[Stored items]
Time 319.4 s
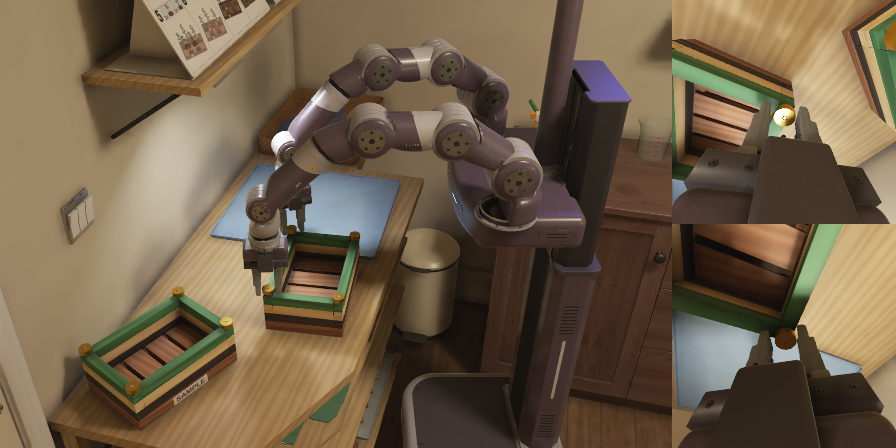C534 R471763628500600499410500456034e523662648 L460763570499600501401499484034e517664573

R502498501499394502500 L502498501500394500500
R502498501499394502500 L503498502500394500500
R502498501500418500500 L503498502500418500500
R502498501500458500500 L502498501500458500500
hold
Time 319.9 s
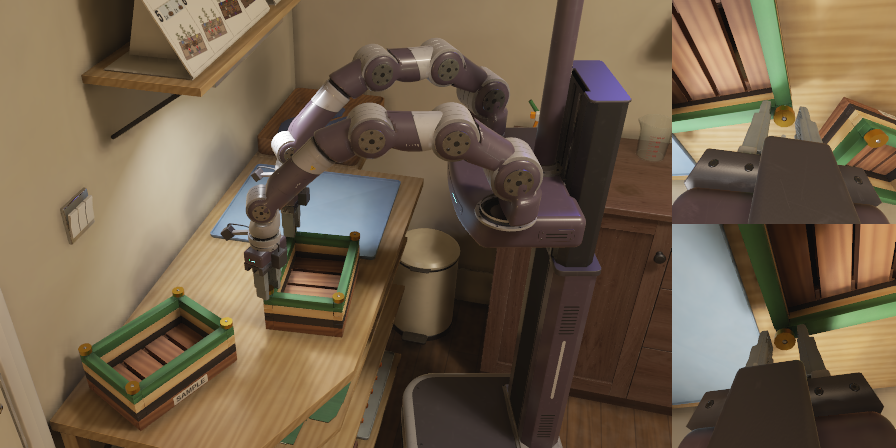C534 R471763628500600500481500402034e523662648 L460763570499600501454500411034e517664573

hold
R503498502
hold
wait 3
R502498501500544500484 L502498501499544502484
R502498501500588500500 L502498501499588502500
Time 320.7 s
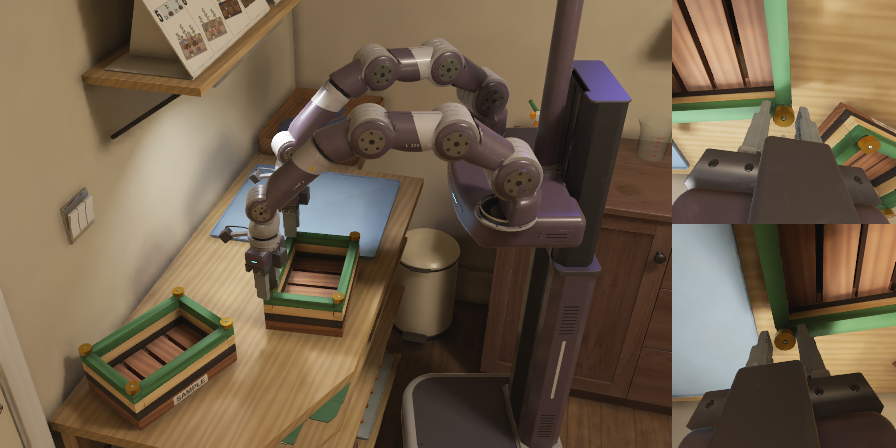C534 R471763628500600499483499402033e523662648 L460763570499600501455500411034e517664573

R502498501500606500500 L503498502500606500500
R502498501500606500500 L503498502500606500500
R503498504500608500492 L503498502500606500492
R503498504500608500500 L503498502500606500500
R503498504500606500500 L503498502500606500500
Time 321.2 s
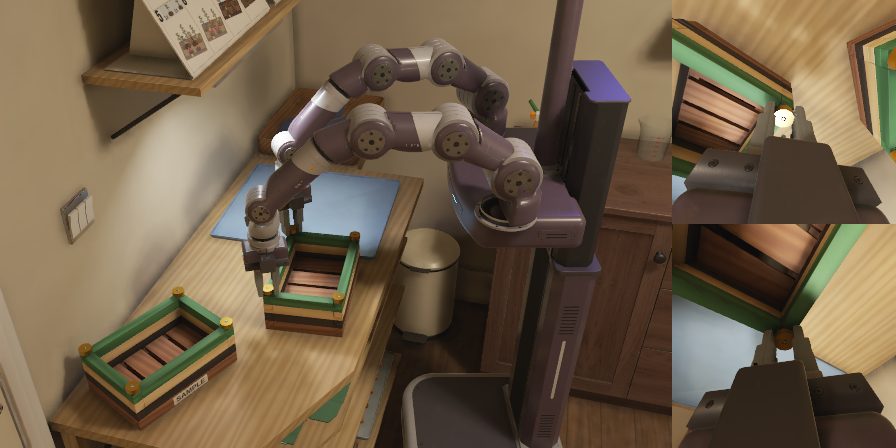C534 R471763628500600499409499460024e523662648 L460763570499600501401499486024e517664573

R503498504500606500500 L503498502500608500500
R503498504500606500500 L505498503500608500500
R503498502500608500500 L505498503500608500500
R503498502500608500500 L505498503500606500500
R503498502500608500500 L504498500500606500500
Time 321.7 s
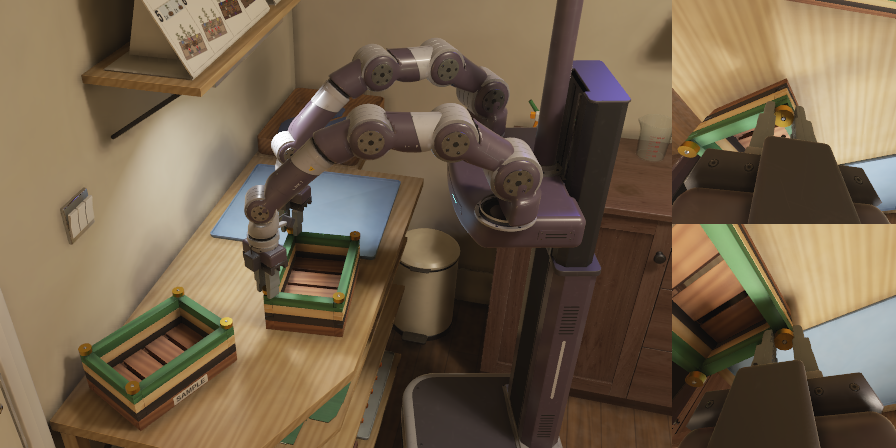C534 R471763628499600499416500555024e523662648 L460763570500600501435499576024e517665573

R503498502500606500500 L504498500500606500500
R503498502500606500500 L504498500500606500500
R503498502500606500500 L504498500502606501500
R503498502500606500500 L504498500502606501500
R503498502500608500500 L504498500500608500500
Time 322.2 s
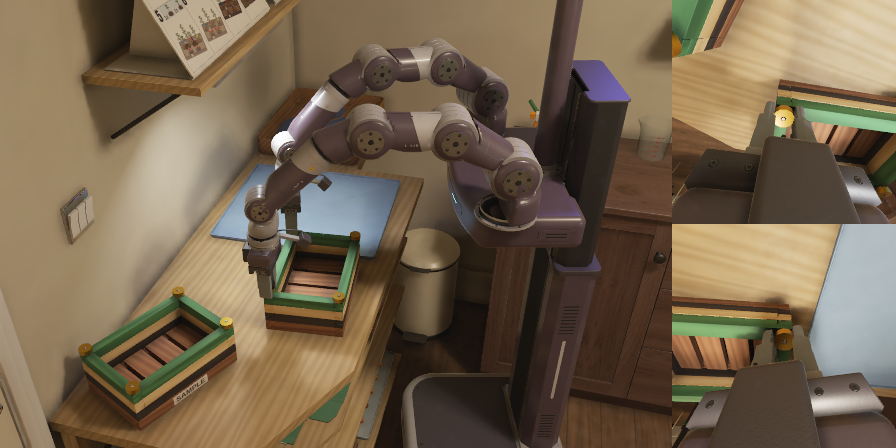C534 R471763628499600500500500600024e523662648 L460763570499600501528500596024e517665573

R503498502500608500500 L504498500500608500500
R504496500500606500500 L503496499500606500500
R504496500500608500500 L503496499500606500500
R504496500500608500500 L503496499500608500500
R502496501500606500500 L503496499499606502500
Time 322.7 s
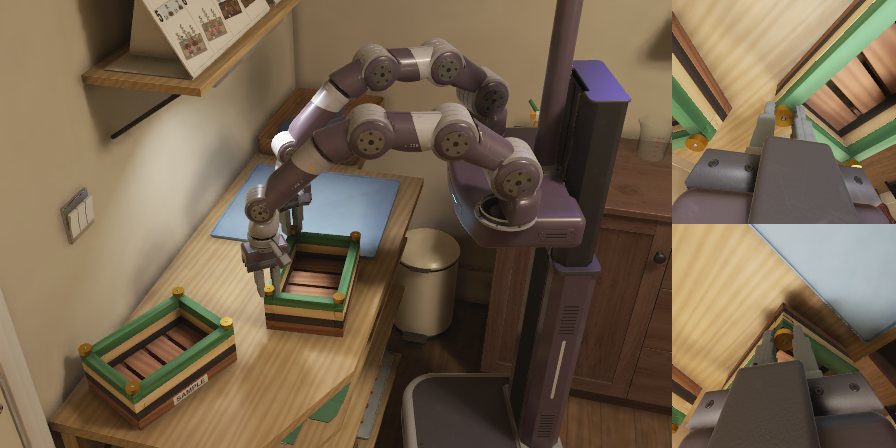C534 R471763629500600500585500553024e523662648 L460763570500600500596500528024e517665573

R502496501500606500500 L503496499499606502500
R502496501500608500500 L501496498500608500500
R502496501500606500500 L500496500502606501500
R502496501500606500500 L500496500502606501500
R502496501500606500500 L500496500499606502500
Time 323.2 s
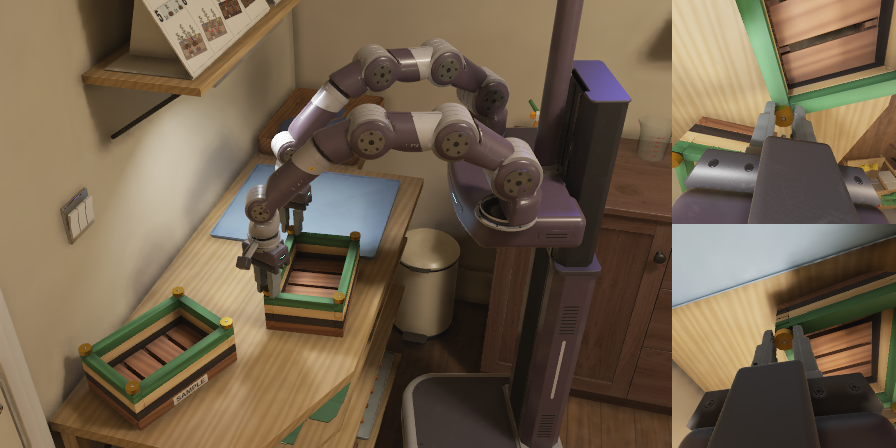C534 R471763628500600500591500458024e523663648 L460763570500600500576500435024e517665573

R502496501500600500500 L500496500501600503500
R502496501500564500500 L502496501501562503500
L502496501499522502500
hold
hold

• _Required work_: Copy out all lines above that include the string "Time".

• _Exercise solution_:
Time 319.4 s
Time 319.9 s
Time 320.7 s
Time 321.2 s
Time 321.7 s
Time 322.2 s
Time 322.7 s
Time 323.2 s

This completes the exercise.